Romeo and Juliet is a brilliant play about a young boy and girl, whom fall deeply in love with each other. Romeo is from the house of Montague, while Juliet is from the house of Capulet. Both families have been feuding with each other for a long time; however, despite
the families feuding, Romeo and Juliet marry each other in secrecy. This is an example of forbidden love. In Romeo and Juliet the two main characters rush into love and it didn’t end up the way they planned it to. They see each other’s seen beauty and think they will live happily together, but things change throughout the story that take a turn for the worst. Romeo gets banished from Verona making their love for each other hard making them sneak around to manage it. Juliet pretends to kill herself so Romeo would come back but Romeo goes back thinking Juliet actually killed herself, so he decides he must kill himself.
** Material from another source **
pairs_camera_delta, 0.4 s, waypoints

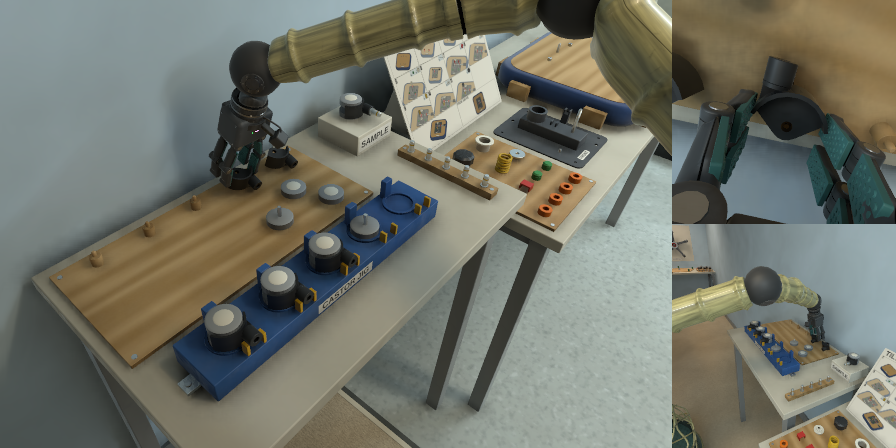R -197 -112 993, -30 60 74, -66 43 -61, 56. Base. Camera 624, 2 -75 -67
Juliet wakes up and sees her love dead and decides if she cannot live with Romeo she will not live at all, and kills herself also. The first time Romeo sees Juliet he says, “Did my heart love till? / Forswear it sight! / For I ne’er saw true beauty till this night” (1.5). Romeo without hesitating decides that he is in love with Juliet now even though he has not spoken to her at all.
Which brings us into unrequited love and the 'one sided' love between Romeo and Rosaline. You are never positive if someone really loves you or not. All you know is that you truly love them. That is what makes unrequited love difficult for people. In Romeo and Juliet, unrequited love is present whether it was apparent or implied, we don’t know. When we are introduced to the character Romeo, he is infatuated by Rosaline which he thought was love at first sight, but she happens to not be in love with him and plans to become a nun. Romeo is in love with Rosaline while Paris falls in love with Juliet which are the most obvious examples in Romeo and Juliet. Romeo's apparent "love" for Juliet is no different than his love for Rosaline because Romeo is in love with the idea of being in love.
Although, I do believe there is an unrequited love between Juliet and her parents. In Romeo and Juliet, love and hate are just two emotions on the same side. Both emotions are intense emotions that as Benvolio says, get the "mad blood stirring" (3.1.4). When the hatred is going on between the Montagues and Capulets, it finally pushes Romeo and Juliet to their tragic deaths but which their parents thought they were doing right for their children. But if they're just two emotions on the same side, then can this kind of passionate love even exist without hate?